Quite the opposite.
We are suggesting people look at the bigger picture & examine the causes as to why the person over-eats - instead of parroting a single line of "eat less lol".
I have nothing against that but I still think parroting the line of "eat less and excercise" helps in general. Myself, I gained about a stone when my GF left me. Comfort eating, bit depressed, etc. Sugar becomes addictive.
Nobody called me fat. Nobody told me to sort myself out. Nobody offered suggestions about excercise or dieting. People told me it was in my head, until someone told me it wasn't. I was told to go to gym and stop eating crap, so I did. But not until someone pointed it out.
This is the same for most folks in my personal experience, we all deny when we have problems and until confronted with it, where many of us are happy to do something about it.
Define "mind over matter", if you are talking about how our mental states can impact on our general health & well-being then yes - but if you are talking about some new-age hippy bull**** then no.
The former, but that it can be overcome. The same way someone can give up smoking, they can give up an excess of bad diet and sugar. You tell them they can and it's their own ******* fault, and they're more likely to do so.

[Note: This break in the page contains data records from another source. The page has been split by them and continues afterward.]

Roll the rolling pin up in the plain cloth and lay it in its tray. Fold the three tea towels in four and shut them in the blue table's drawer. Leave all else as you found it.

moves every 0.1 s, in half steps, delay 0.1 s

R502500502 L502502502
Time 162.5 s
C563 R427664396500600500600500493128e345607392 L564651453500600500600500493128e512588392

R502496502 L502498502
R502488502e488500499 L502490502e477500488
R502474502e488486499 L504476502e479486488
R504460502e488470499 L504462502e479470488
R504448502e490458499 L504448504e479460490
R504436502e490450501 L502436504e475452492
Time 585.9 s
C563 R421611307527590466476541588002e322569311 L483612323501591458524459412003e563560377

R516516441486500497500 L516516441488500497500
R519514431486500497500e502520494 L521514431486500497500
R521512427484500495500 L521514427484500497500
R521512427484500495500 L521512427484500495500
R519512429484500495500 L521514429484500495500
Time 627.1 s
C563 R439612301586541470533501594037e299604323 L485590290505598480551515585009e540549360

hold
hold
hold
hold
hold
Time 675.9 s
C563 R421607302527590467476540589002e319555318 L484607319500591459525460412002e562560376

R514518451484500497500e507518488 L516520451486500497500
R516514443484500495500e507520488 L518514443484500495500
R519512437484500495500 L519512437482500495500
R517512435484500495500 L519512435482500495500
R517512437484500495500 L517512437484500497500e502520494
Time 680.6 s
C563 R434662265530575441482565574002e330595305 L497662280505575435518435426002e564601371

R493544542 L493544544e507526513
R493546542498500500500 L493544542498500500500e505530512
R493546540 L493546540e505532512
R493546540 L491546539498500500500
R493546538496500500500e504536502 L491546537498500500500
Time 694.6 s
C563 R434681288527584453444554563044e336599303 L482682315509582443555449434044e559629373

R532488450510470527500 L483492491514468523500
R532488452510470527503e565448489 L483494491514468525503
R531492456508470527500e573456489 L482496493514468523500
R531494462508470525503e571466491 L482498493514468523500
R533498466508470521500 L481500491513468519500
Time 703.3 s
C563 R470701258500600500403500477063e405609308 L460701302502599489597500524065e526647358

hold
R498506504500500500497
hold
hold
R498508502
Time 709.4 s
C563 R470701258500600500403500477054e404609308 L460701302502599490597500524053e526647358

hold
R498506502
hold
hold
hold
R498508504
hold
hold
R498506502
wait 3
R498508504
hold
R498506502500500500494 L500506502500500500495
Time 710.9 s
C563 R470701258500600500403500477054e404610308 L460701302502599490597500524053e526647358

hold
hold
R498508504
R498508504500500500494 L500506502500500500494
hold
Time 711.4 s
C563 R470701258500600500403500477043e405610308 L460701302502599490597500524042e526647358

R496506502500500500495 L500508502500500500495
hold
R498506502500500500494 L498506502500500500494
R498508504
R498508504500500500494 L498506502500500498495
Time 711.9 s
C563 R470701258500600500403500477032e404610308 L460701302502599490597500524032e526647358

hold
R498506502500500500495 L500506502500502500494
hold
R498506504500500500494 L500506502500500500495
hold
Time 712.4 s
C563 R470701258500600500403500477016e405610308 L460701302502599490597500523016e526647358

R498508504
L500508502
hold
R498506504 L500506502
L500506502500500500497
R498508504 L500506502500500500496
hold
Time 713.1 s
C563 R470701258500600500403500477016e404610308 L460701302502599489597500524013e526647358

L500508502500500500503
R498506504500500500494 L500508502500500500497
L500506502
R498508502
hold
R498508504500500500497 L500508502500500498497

I'm not being nice, I'm being pragmatic.
I'm saying.
"You eat too much because you are a sugar addict, have an array of eating disorders & have never established a healthy attitude towards food, to diet you will not only need to diet & exercise but you will need to change potentially some quite difficult personality traits & firstly admit you need to to achieve this".
Actually, theres nothing there that can't be sumerised pretty quickly with "your diet is crap and you need exercise".
Most people know the basics, we also know it's complicated, and if you give them a speil about how some folks metabolisms make it near impossible, they'll use that as an excuse to never really try and that's where most people fail.
Tell them they have a problem and it's a simple case of calories in vs calories out, plus avoiding sugar, and all of a sudden it feels like it's feasible and within their control.